The Madison County Board of Commissioners opened a public hearing on a proposed revision to the county’s PUD (planned unit development) zoning rule (section 7.10). The draft, drawn in part from a draft UDC, would replace older text and change several standards; among the most contested changes were a substantial reduction in the minimum acreage threshold for PUDs and new mixed‑use requirements.
During the hearing residents and planning stakeholders raised concerns that lowering the minimum acreage to near 10 acres and requiring two major use categories could unintentionally force homeowners associations to provide retail or institutional uses — increasing maintenance costs and dues. David Carey, a resident giving public comment, said the change could be a “disaster for HOAs” if applied to standalone subdivisions and urged clarity about scope and exemptions.

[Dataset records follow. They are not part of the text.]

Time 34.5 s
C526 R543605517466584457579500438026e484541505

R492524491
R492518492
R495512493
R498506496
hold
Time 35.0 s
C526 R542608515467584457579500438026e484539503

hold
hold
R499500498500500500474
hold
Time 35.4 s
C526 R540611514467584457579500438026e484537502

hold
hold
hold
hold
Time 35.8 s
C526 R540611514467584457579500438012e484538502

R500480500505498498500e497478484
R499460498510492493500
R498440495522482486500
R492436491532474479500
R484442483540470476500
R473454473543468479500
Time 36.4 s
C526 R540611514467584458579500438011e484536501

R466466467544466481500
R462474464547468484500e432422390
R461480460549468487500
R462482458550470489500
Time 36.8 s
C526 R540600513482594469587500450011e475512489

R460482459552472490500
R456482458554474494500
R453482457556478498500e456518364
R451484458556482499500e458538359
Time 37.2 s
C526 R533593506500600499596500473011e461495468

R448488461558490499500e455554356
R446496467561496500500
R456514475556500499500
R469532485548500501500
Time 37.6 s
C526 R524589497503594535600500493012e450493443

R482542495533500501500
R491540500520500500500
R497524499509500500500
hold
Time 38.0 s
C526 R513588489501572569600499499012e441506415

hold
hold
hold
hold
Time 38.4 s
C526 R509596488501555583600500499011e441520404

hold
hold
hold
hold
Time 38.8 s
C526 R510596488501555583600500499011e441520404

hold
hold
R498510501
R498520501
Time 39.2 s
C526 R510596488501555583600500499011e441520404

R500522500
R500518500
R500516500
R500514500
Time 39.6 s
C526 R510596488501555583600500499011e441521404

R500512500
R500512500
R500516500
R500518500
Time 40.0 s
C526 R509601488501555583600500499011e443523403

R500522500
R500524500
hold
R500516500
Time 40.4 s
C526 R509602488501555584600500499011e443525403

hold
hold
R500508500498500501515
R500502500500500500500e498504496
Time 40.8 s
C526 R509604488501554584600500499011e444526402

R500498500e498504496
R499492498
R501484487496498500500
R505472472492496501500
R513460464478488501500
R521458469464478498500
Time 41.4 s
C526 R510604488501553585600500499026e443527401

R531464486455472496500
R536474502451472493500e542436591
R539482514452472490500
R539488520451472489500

Commissioners and staff responded with technical clarifications: the presenter said the draft was intended for mixed-use sites adjacent to commercial corridors (examples: a senior living facility combined with a doctor’s office), not to compel ordinary single‑family HOA subdivisions to become PUDs. The Chair said the text was deliberately drafted to preserve the board’s discretion and that some edits replaced references to a 'UDC' with 'zoning ordinance' and shifted several discretionary calls to the board of commissioners.
Because multiple commissioners and members of the public asked substantive technical questions — about whether future AOAs or HOAs would be captured, how conditions would be tracked over time, and whether 3–5 working days was sufficient to circulate changes — a motion to postpone formal action until the board’s last April meeting carried. Commissioners said the extra month will let staff work with the planning consultant (CPL) to reconcile acreage thresholds, mixed-use tables and tracking of development conditions.
Next step: staff and CPL to provide clarified language and answers to the list of planning questions before the board considers adoption.